Open jackhu-bme opened 1 month ago
I see that the accessionNo seems to be the index number of patients, I am currerntly trying to fix the bug by converting the volumename to accessionNo.
I referenced your code
/home/***/baselines/CT-CLIP/scripts/data.py, line77
accession_number = nii_file.split("/")[-1]
It seem reasonable to get the missing accessionNo by converting your nii file name.
If this one is not working or is wrong, please tell me. By the way, this is a bug to be fixed, or makes trouble to others using this dataset and repo.
Currently I am trying to reproduce your train-from-scratch CLIP results.
I have pre-processed the volume data downloaded from huggingface repo (using provided data processing scripts) and downloaded all the csv files. However, when I use the scripts/run_train.py, I encounter error of missing values.

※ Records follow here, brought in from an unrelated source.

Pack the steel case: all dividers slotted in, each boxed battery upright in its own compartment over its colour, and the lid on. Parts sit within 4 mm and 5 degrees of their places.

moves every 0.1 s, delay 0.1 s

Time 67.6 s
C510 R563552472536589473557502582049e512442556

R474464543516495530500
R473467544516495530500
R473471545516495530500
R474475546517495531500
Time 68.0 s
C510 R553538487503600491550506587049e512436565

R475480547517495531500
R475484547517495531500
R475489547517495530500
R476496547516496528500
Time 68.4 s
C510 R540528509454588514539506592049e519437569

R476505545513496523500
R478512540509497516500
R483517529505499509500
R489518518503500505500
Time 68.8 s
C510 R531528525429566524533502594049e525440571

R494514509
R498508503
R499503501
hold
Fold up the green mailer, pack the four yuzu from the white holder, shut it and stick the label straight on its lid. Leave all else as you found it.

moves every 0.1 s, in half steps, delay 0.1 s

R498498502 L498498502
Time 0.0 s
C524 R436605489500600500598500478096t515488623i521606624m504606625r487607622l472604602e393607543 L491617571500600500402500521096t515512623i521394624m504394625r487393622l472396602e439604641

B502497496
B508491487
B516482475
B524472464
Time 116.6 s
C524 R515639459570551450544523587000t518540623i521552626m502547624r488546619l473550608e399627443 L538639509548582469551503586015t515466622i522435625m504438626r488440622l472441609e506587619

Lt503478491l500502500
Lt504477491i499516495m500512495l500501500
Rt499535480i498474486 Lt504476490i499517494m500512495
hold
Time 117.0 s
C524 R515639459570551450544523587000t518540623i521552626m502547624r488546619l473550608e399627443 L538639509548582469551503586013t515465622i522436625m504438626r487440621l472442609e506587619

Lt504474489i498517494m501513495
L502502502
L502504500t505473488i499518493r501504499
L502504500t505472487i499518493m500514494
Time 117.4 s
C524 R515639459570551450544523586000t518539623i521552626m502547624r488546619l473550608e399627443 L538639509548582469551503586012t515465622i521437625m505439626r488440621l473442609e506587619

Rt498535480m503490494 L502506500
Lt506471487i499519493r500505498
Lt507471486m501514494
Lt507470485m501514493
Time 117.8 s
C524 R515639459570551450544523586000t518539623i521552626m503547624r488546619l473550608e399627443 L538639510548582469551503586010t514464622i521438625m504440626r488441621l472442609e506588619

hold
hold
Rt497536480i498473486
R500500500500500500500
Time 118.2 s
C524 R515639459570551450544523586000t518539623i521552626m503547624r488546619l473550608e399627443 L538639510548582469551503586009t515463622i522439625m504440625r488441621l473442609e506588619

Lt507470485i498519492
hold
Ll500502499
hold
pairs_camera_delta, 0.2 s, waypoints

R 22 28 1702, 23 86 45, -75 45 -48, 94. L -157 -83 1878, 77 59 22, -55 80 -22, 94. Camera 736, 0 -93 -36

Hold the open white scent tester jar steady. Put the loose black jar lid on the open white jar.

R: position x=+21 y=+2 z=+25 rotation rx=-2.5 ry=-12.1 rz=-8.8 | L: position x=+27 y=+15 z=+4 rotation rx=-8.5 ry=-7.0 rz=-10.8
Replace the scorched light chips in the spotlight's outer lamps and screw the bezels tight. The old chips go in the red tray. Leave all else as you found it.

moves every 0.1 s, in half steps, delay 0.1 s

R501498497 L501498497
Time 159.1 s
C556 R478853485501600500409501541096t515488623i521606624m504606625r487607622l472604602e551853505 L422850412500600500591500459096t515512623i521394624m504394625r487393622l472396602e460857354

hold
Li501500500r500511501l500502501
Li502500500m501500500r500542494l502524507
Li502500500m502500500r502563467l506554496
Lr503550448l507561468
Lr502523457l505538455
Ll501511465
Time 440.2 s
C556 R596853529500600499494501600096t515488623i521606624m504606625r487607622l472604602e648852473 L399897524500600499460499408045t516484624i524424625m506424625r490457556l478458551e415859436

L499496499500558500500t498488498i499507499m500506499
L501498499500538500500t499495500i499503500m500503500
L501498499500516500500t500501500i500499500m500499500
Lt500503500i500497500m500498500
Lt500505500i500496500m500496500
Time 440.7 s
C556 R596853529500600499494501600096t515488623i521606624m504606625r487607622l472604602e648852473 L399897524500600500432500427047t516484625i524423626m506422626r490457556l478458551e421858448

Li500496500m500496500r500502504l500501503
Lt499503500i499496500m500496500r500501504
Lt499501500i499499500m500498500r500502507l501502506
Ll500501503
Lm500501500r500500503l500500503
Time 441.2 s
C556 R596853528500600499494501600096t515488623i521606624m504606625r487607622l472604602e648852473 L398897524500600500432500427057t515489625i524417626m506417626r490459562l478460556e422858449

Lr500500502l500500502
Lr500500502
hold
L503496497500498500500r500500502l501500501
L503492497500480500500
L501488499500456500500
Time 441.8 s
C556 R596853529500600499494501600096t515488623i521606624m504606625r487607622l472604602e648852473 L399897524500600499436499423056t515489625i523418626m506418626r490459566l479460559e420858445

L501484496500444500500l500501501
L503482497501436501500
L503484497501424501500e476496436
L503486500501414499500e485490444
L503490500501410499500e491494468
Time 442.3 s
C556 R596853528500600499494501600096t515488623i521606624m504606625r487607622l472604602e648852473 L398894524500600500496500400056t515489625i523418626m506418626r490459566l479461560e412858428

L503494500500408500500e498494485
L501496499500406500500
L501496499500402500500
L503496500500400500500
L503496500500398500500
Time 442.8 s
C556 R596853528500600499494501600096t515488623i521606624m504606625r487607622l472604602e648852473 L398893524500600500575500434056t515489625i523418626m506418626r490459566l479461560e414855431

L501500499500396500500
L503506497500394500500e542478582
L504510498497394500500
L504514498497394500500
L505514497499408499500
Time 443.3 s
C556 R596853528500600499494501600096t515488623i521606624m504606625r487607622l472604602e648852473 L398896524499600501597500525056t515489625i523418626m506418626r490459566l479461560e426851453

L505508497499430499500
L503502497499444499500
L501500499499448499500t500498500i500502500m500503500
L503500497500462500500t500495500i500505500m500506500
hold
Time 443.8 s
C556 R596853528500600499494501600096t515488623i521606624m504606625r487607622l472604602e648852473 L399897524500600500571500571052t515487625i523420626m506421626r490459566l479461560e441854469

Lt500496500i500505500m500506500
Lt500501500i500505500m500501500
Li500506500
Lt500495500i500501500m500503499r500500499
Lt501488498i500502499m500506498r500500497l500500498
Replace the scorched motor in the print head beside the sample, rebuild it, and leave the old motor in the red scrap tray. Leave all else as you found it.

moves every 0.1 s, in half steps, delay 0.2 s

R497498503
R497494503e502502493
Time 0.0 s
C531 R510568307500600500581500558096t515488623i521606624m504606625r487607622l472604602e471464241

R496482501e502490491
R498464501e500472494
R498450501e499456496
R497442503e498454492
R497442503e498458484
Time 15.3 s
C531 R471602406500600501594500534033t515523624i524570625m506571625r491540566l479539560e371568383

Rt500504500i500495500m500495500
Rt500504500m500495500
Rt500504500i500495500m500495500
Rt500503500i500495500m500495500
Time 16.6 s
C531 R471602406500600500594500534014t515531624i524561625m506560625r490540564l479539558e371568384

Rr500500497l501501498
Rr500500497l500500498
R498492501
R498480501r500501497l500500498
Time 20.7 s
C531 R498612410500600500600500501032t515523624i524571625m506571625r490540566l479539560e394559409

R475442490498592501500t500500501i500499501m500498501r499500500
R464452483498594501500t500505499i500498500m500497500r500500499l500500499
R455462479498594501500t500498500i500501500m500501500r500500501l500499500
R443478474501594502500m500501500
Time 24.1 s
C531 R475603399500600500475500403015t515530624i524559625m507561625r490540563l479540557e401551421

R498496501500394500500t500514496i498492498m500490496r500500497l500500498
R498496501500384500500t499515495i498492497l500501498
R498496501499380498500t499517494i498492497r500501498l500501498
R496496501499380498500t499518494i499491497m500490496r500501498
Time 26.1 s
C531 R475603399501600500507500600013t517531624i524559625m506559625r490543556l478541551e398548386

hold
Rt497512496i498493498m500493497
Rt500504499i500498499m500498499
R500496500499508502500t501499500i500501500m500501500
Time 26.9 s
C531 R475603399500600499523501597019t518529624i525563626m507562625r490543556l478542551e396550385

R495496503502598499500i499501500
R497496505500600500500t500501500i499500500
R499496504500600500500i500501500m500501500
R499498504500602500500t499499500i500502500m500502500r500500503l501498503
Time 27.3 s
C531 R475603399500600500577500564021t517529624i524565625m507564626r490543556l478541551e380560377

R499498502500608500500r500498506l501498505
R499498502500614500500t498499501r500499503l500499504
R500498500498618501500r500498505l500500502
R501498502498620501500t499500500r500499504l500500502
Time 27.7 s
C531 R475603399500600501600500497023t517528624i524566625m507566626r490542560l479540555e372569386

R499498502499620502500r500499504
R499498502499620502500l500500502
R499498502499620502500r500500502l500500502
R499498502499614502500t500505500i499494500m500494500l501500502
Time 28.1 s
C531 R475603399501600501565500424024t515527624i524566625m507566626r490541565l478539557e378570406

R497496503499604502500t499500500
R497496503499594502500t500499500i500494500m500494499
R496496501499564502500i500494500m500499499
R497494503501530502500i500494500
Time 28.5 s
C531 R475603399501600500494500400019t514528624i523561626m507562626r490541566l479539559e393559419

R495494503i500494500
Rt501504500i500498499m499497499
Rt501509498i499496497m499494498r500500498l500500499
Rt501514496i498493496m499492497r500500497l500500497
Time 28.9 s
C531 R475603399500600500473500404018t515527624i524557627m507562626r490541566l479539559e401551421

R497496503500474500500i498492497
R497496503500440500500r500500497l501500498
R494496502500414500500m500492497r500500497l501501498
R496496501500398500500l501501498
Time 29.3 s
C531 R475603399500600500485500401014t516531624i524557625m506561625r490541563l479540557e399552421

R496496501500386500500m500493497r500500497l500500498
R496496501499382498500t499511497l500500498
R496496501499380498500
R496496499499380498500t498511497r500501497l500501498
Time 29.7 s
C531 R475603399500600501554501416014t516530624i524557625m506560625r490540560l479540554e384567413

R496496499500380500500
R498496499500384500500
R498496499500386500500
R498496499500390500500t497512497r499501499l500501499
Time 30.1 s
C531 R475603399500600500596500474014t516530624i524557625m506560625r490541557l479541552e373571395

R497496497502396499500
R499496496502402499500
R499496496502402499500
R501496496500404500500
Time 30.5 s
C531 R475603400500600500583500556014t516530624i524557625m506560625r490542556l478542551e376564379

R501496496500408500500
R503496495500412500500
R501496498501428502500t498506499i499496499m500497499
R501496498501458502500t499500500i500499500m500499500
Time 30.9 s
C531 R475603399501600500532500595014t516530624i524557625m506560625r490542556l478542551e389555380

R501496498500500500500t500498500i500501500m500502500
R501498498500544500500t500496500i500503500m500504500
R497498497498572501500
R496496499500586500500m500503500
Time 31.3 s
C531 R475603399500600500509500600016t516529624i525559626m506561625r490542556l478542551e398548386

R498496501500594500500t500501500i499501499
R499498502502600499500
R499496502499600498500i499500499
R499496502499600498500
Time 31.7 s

File "/home/***/baselines/CT-CLIP/scripts/CTCLIPTrainer.py", line 188, in __init__ self.ds = CTReportDataset(data_folder=data_train, csv_file=reports_file_train) File "/home/***/baselines/CT-CLIP/scripts/data.py", line 43, in __init__ self.accession_to_text = self.load_accession_text(csv_file) File "/home/***/baselines/CT-CLIP/scripts/data.py", line 66, in load_accession_text accession_to_text[row['AccessionNo']] = row["Findings_EN"],row['Impressions_EN']
*** is my name.
I have double checked the files provided in the huggingface repo, including
Since then, I guess the file downloaded from huggingface repo: "https://huggingface.co/datasets/ibrahimhamamci/CT-RATE/tree/main/dataset/radiology_text_reports" train_reports.csv misses the column "'AccessionNo".
Is this guess true? Or did I miss anything?
Thanks a lot for your time, and really thankful for your open source code and datasets.